The old man told him to climb the high mountain which could be seen from where they were standing. "When you reach the top, jump into the hole and you will be thrown up to the other world." When Juan was about to go, the old man gave him a ring. "This ring," he said, "is powerful. You can conquer the fiercest demon on earth with the help of this ring. Ask from it anything, food, clothes, and other things, and you will have what you want. If you want to go to some place, you can reach it in a second. This ring will carry you to the top of the mountain."

When the old man was through giving the instructions, Juan found himself on the top of the mountain. Then he jumped into the hole. Suddenly he was blown up through the water and up in the air. He fell back on the water. He wished he were on land and instantly he was carried to a small village full of savages. Juan performed many miracles for the savages, so they elected him king.

One day they went hunting and soon they caught a deer. While they were taking off the hide, a big bird swooped and took the deer with it. Juan clung to the horns of the deer trying to take it from the bird, but in vain. The bird did not mind Juan for he was very small compared with it. It alighted on a very high cliff, left Juan and the dead deer there, and flew away. On the cliff was the bird's nest, and in it were three diamond-like round eggs which were about three feet in diameter.

Juan asked his magical ring to give him a very big basket. The basket came. Then he rolled the eggs into the basket. Juan seated himself between the eggs and asked his ring again to take him and the basket home. The basket was so heavy that the ring could not make it fly very fast. While they were sailing in the air, the bird came with its mate. They held the handle of the basket with their beaks and carried the basket back to the cliff. The power of the magical ring was helpless because the birds were very strong. Juan, then, wished to be clad in armor. So said, so done. But he had no sword, so he asked the ring to give him one. When the birds reached the cliff, they alighted. Juan stepped from the basket and drew his sword. Whenever the birds pecked him, he would strike them on their necks with his sword. After fighting with him for more than half a day, the birds fell helpless on the rock.
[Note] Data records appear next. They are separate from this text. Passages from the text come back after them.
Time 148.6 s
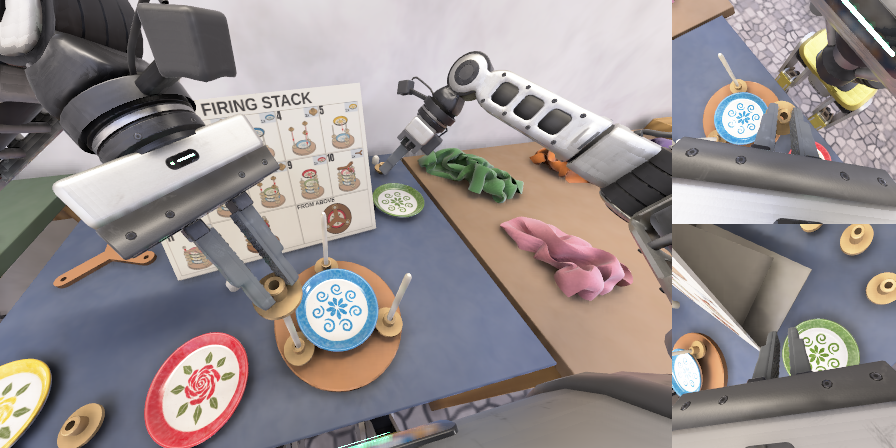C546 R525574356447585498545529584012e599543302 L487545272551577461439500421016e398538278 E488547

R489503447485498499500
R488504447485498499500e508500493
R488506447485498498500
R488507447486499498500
Then the victor, Juan, asked the ring again to take him and the basket to his old home. When he reached the place, the once flourishing village was gone. Only a few huts were left standing.—Facundo Esquivel.

II. The Imaginary Voyage with a Satiric or Instructive Purpose

To the class of marvelous tales belong also what are known in France as "Voyages Imaginaires." In so far as the adventurers meet with super-extraordinary beings, or ride on fleas of the dimensions of elephants, or have monstrous spiders weave for a field of battle a web between the moon and the morning star, or in so far as they sail on seas of milk to islands of cheese and altogether suspend the semblance of possibility—in so far are they heroes of absurd tales of wonder. But the narrators of the stories of imaginary voyages for the most part had primarily other objects than mere amusement in view; namely, ridicule of the extravagant narrative by means of imitation and exaggeration, or ridicule of political and philosophic tenets by absurd application; or the story-tellers had instruction to give in civic and social theories by presenting the ideal in contrast with the real.

Source of the type

The first example and perhaps the source of this whole species of narrative is the "True History" of Lucian, which, is professedly fabulous and satiric. Lucian says that by his seas of milk and islands of cheese and the like, he is ridiculing the extravagant relations of the old poets and historians who tell incredible tales. Hundreds of years after Lucian, Marco Polo and Sir John Mandeville by their marvelous accounts of remote countries set themselves in the class Lucian satirized. But we will take them up later, since they were real travellers simply exaggerating what they had seen in order the more surely to please a perverted historical taste. We are dealing now with acknowledged imagination. There are many famous imaginary voyages professedly satiric besides Lucian's. Savinien Cyrano de Bergerac's "History of the States and Empires of the Moon" is a satire on the pedantry and scholastic disputations of his age, the early seventeenth century, concerning the uninhabitableness of the lunar world. To the moon Bergerac makes an excursion and settles matters for himself. "Niel Klim's Underground Journey," by Ludvig Holberg of Denmark, is another famous imaginary trip.